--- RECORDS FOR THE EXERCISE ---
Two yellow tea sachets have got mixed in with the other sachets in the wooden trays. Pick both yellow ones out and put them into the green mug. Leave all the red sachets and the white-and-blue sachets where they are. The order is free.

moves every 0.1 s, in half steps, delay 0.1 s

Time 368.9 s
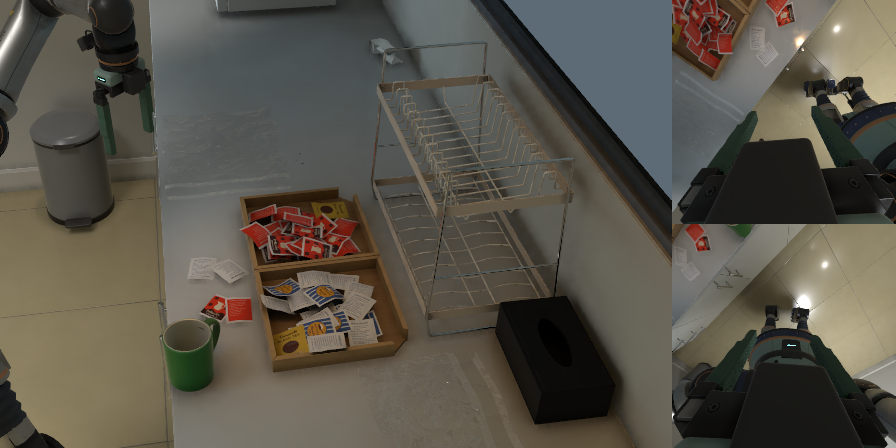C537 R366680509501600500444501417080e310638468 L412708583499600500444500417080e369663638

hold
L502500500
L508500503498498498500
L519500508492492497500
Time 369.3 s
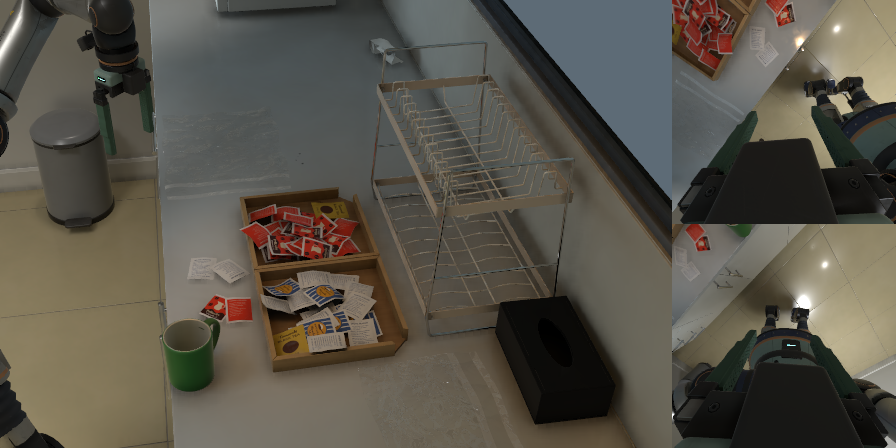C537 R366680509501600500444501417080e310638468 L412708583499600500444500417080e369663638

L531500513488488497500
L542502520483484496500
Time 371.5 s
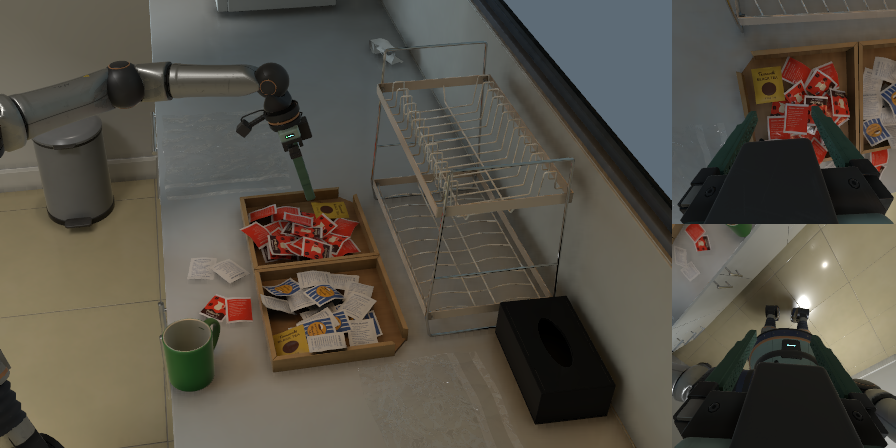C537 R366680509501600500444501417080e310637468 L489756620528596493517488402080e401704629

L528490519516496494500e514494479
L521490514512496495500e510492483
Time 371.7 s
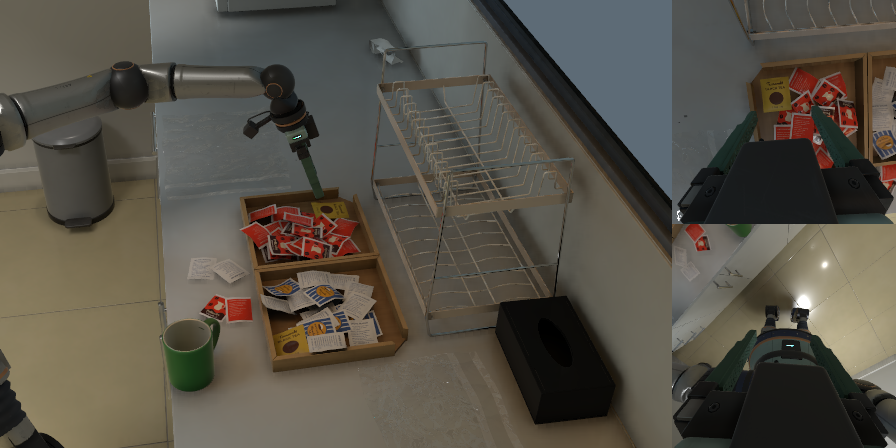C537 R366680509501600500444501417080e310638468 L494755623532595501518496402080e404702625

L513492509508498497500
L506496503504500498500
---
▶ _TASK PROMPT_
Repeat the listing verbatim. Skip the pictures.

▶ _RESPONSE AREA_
Two yellow tea sachets have got mixed in with the other sachets in the wooden trays. Pick both yellow ones out and put them into the green mug. Leave all the red sachets and the white-and-blue sachets where they are. The order is free.

moves every 0.1 s, in half steps, delay 0.1 s

Time 368.9 s
C537 R366680509501600500444501417080e310638468 L412708583499600500444500417080e369663638

hold
L502500500
L508500503498498498500
L519500508492492497500
Time 369.3 s
C537 R366680509501600500444501417080e310638468 L412708583499600500444500417080e369663638

L531500513488488497500
L542502520483484496500
Time 371.5 s
C537 R366680509501600500444501417080e310637468 L489756620528596493517488402080e401704629

L528490519516496494500e514494479
L521490514512496495500e510492483
Time 371.7 s
C537 R366680509501600500444501417080e310638468 L494755623532595501518496402080e404702625

L513492509508498497500
L506496503504500498500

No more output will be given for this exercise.